Molto interessante è stata l’illustrazione dei dati riportati (ascolta video, ndr) nell’ultimo censimento dei tumori nella Bat dove i dati di Bisceglie sono a dir poco allarmanti: Analizzando Bisceglie, i tumori infantili nella Bat sono in incremento. Il confronto del dato complessivo dei Tumori infantili maligni con il dato italiano mostra che i tassi provinciali sono più alti, sia nel totale che nelle prime fasce di età. Mentre nella fascia di età 10 14 anni sono pressoché identici. Ma ci vogliamo chiedere perché dobbiamo essere indifferenti? I numeri servono perché da questi numeri noi medici cominciamo a capire se c'è un fenomeno o meno e se ci dobbiamo muovere. Si tratta dei nostri nipoti e dei nostri figli. Ancora... il numero di tumori del colon del sesso femminile qui a Bisceglie è maggiore rispetto ad Andria, Barletta, Canosa di puglia, Margherita di Savoia, San Ferdinando di puglia, Spinazzola e Trani. Perché? Non lo sappiamo.

Il tumore del fegato sia nel sesso maschile che nel sesso femminile qui a Bisceglie sono maggiori rispetto ad Andria, Barletta, Canosa, Margherita, San Ferdinando e Trinitapoli... perché?
L'incidenza del melanoma sia nel sesso maschile che nel sesso femminile è maggiore rispetto a tutte le altre città della provincia.
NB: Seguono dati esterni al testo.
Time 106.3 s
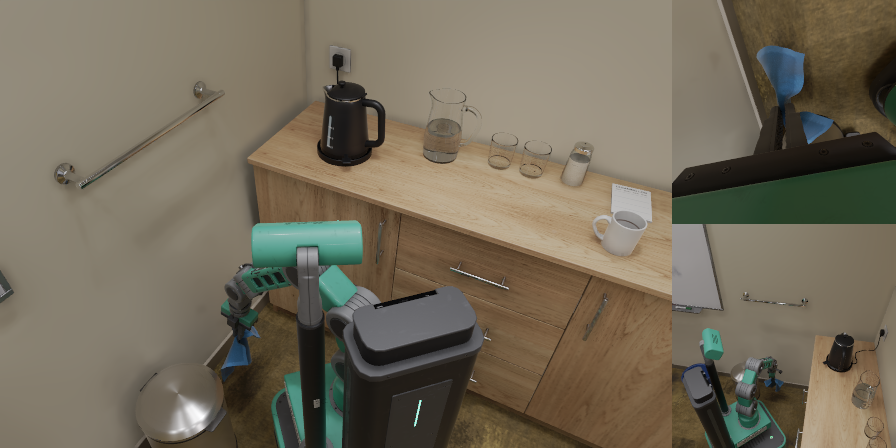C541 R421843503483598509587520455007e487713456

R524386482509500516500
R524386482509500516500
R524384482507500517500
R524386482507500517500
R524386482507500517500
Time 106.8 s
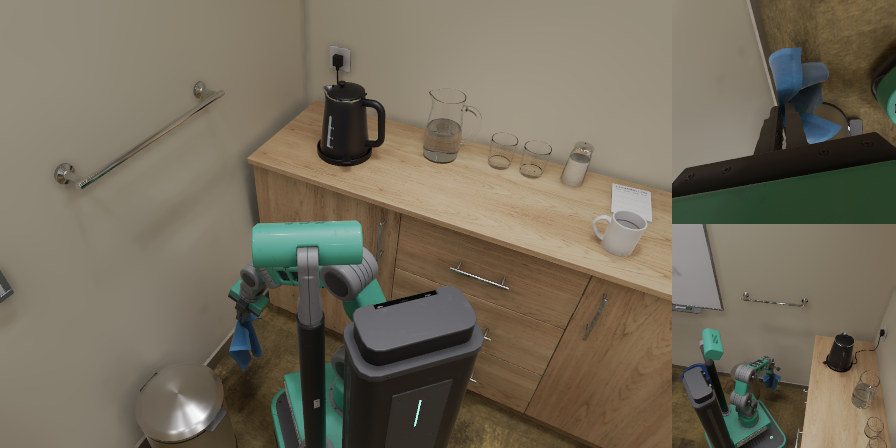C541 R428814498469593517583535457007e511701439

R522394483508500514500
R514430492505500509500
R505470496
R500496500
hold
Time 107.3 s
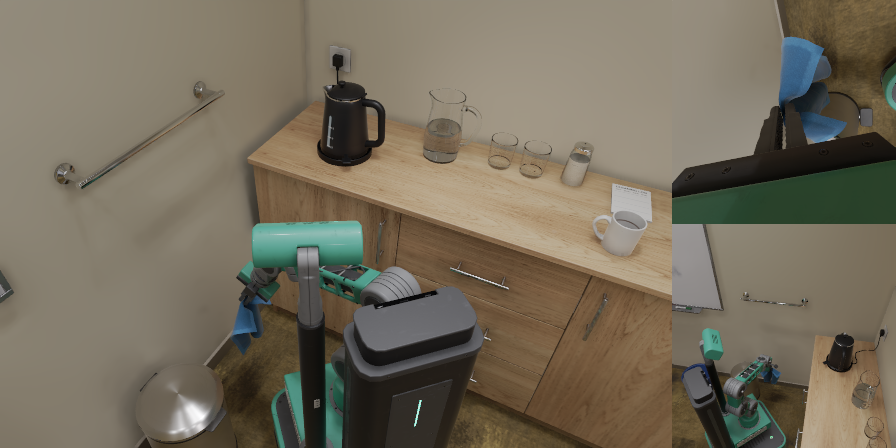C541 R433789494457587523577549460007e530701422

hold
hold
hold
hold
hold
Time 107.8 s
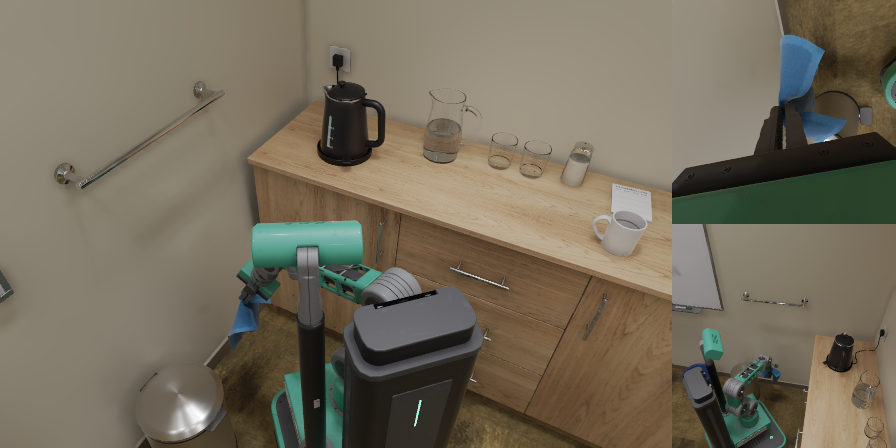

Ora mi dovete spiegare che cosa succede qua a Bisceglie? Ci sarà un esposizione professionale? Saranno tutti pescatori o saranno tutte persone che vanno a farsi le lampade? Noi dobbiamo non soltanto fare epidemiologia descrittiva, cioè dire quanti casi di tumore abbiamo, ma anche epidemiologia analitica, cioè entrare nelle storie di queste persone e cercare di capire a quali fattori di rischio sono state esposte, se vogliamo fare le cose con raziocinio. L'incidenza del carcinoma della vescica nel sesso femminile è maggiore rispetto a tutte le città della provincia.

Al termine dell’incontro il presidente di Roma Intangibile dott. Pasquale D’addato ha ringraziato tutti i relatori e il numeroso pubblico presente all’interessante iniziativa.